Van Kalesi'nin batı bölümünde kilitli kapılar arasında yer
alan, Urartu Kralı I. Argişti ve ailesine ait 3 bin yıllık mezar
odaları ilk kez görüntüledi.
Doğu Anadolu Bölgesi'nde M.Ö. 6.
ve 9. yüzyıllarda hüküm süren Urartu Krallığı'nın en görkemli yapıları, bu
medeniyete 'Tuşpa' adıyla başkentlik yapan Van'da bulunuyor. Van Gölü kıyısında
sarp kayalıklar üzerine kurulu 1800 metre uzunluğunda ve 80 metre
yüksekliğindeki kale, Urartu mimarisinin en önemli eserleri arasında
gösteriliyor.
3 bin yıllık medeniyetin ayak izlerini taşıyan Van Kalesi,
her yıl çok sayıda yerli ve yabancı turist tarafından ziyaret ediliyor. Ancak
kalenin batı ucunda yer alan Urartu Kralı I. Argişti ve ailesinin mezar odaları
ziyaretçilere kapalı bulunuyor.
Anadolu Ajansı için kapıları açılan
mezar odalarıyla ilgili bilgi veren Van Yüzüncü Yıl Üniversitesi (YYÜ) Fen
Edebiyat Fakültesi Arkeoloji Bölümü Öğretim Üyesi Yrd. Doç. Dr. Rafet Çavuşoğlu,
Urartu Kralı Argişti'nin 3 bin yıl önce babası Minua'dan sonra M.Ö. 786-764
yıllarında tahta oturduğunu söyledi.
Fotoğraf: Ahmet İzgi
Kral I. Argişti'nin ölümünün ardından Van Kalesi'nde 'Horhor Mağara' denilen
kaya mezarına gömüldüğünü belirten Çavuşoğlu, ''Mezar, Van Kalesi'nin batı
ucunda yer almaktadır. Urartu mimarisinin en nitelikli tasarım ve işçiliğine
sahip olan mezar odasına, yukarıdan 24 basamaklı bir merdivenle inilmektedir''
dedi.
Kral Argişti'nin mezar odasındaki duvardaki 'Horhor Kroniği'
denilen Urartu yazıtının dikkat çekici olduğunu ifade eden Yrd. Doç. Dr.

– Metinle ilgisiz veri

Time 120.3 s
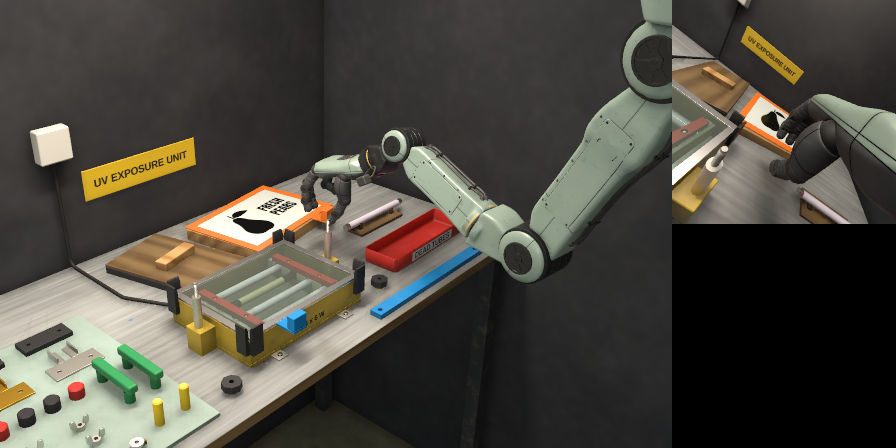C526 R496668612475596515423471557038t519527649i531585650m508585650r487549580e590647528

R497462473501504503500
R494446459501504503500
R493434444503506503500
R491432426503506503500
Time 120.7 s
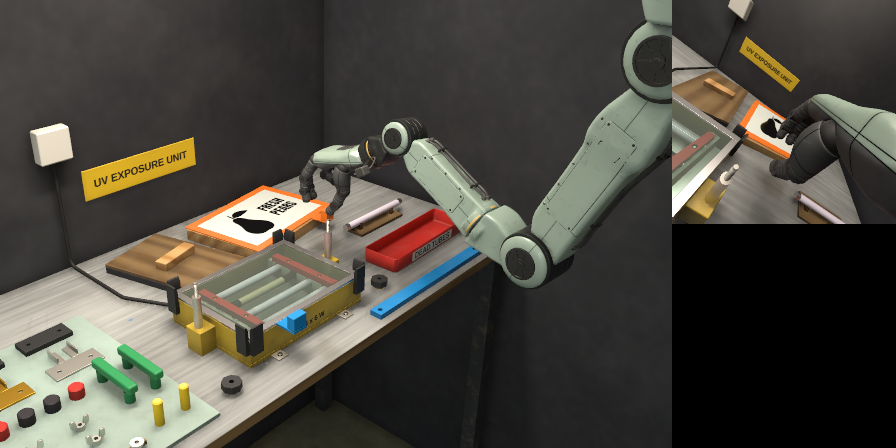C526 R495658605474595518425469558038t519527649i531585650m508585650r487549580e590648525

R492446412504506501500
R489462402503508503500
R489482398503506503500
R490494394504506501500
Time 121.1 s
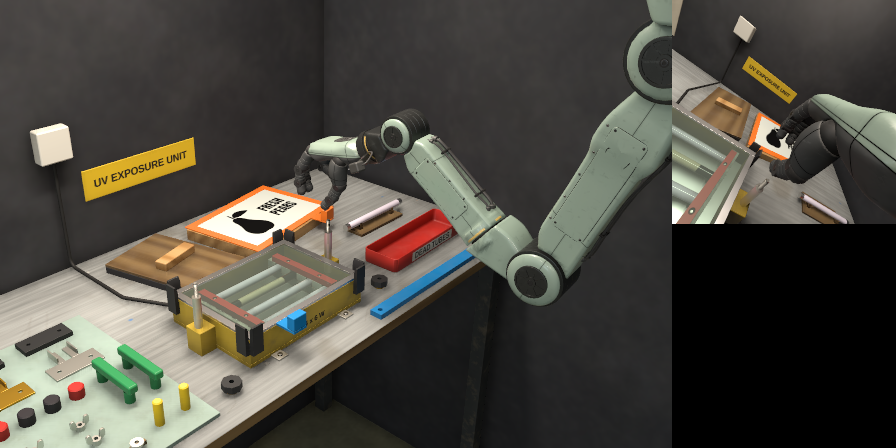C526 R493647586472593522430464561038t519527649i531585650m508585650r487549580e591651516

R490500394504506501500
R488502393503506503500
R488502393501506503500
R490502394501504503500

Çavuşoğlu, 5 ayrı bölümden oluşan yapıyla ilgili şu bilgileri verdi:
''İç odalara açılan kapılar arasındaki boşluklarda, meşale veya mezara
bırakılan hediyelerin asılması için açılmış çivi delikleri bulunmaktadır. Ana
salonun yan duvarlarında ve karşı duvarında 2 kapıyla, toplam 4 iç odaya
geçilmektedir. Tüm odaların duvarlarında 4'er niş yer almaktadır. İç odalardaki
nişlerin ve kapıların konumları ile oda boyutları birbirine
benzemektedir''.
Kral ve ailesinin mezar odalarındaki salonda dinsel
tören yapıldığını, değerli eşyaların da yan odalara gömüldüğünü anlatan
Çavuşolu, mezar odalarının 17. yüzyıla ait Osmanlı planında ve Evliya Çelebi'nin
seyahatnamesinde mağara olarak tanımlandığını, Osmanlı döneminde ise cephanelik,
erzak deposu ve atölye olarak da kullanıldığını sözlerine ekledi.